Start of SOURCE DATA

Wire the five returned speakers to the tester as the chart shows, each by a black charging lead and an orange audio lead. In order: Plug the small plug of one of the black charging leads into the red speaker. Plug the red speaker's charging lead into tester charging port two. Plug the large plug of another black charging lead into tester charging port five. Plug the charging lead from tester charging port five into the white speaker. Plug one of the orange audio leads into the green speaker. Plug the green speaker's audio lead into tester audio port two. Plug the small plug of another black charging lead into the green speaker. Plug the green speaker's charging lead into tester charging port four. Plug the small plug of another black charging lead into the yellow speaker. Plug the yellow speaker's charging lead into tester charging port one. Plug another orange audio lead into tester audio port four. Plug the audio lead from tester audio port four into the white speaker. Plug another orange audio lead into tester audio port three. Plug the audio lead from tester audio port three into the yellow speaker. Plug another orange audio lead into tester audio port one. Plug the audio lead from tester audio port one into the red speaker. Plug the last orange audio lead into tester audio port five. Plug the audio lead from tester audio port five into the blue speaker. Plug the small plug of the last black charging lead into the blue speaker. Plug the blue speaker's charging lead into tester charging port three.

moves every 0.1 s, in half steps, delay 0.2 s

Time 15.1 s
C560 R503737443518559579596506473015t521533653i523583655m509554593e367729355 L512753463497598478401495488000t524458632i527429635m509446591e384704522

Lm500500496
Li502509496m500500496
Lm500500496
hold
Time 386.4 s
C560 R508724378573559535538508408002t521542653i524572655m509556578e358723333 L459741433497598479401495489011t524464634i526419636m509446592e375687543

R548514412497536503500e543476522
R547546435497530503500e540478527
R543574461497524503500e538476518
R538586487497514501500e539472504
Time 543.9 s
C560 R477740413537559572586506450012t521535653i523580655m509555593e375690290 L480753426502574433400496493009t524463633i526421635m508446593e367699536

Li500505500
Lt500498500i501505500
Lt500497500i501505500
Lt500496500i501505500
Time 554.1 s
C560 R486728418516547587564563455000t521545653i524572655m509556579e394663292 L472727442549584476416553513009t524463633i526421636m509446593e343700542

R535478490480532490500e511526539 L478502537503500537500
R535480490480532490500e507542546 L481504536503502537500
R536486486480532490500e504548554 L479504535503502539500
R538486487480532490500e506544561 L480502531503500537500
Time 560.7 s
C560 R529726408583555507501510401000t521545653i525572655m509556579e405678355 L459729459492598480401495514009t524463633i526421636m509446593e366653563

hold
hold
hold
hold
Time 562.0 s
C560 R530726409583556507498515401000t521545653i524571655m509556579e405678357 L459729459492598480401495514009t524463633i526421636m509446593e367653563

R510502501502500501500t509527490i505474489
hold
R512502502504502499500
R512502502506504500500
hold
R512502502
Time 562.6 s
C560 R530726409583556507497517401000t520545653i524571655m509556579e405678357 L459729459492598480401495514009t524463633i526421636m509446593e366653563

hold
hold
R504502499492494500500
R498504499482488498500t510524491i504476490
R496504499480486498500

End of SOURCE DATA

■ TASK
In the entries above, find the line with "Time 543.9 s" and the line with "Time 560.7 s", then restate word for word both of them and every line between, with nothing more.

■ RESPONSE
Time 543.9 s
C560 R477740413537559572586506450012t521535653i523580655m509555593e375690290 L480753426502574433400496493009t524463633i526421635m508446593e367699536

Li500505500
Lt500498500i501505500
Lt500497500i501505500
Lt500496500i501505500
Time 554.1 s
C560 R486728418516547587564563455000t521545653i524572655m509556579e394663292 L472727442549584476416553513009t524463633i526421636m509446593e343700542

R535478490480532490500e511526539 L478502537503500537500
R535480490480532490500e507542546 L481504536503502537500
R536486486480532490500e504548554 L479504535503502539500
R538486487480532490500e506544561 L480502531503500537500
Time 560.7 s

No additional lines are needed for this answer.